Citi break-up puts hundreds more bank jobs at risk - Business - Evening Standard
       

Citi break-up puts hundreds more bank jobs at risk

Hundreds more bankers in London are at risk of losing their jobs as Citigroup moves to break itself up in a drastic bid to secure its future.

Citi, the world's largest bank with some 10,000 staff at its offices at Canary Wharf, is preparing to split into "good" and "bad" banks to isolate toxic and unwanted assets from the healthy parts of the business.

This would shrink the once-mighty banking giant by a third and could also involve the sale of various "non-core" units, leading to yet more job losses.

In November, Citi announced plans to axe 52,000 jobs worldwide on top of 23,000 cuts in 2008. Some 2000 staff in London were in the firing line, but that number looks set to rise. Analysts warn 150,000 jobs could go in London this year as the capital, and particularly the City and Canary Wharf, bear the brunt of the recession.

Barclays is cutting at least 2100 jobs globally across its investment banking and wealth management businesses, with 1300 jobs going at investment arm Barclays Capital, 500 at Barclays Wealth and 370 at Barclays Global Investors. Some 500 job losses are due in the UK.

A report by financial recruitment firm Morgan McKinley today said it is taking out-of-work bankers an average of 11 weeks to find a new job — nearly a month more than a year ago — as banks stop hiring.

Former Citi banker Peter Hahn, now an expert in corporate finance and banking at the Cass Business School in London, said job cuts at Citi and other banks were "an ongoing process".

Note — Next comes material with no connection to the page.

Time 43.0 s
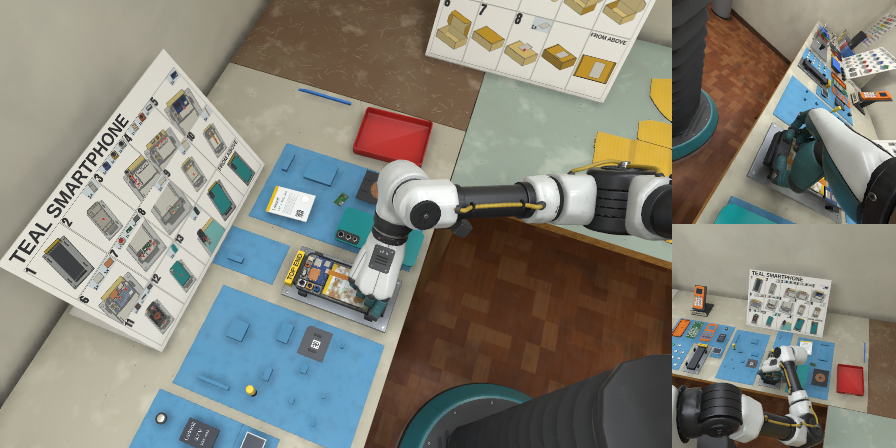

Citi chief executive Vikram Pandit has been under pressure to raise new capital and streamline the business after the US Government provided $45 billion (£30.6 billion) in emergency cash and a $300 billion guarantee for its most toxic loans.

Citi last night sold a majority stake in wealth management business Smith Barney to Morgan Stanley for $2.7 billion. Details of the next phase of restructuring are due this month.

Last November, Pandit said he wanted to keep the bank together, describing it as "a truly global universal bank". Hints from the US Treasury and Federal Reserve of no further aid appear to have changed his mind. He looks set to place unwanted assets worth $600 billion, a third of the balance sheet, into the bad bank and keep global commercial retail bank separate.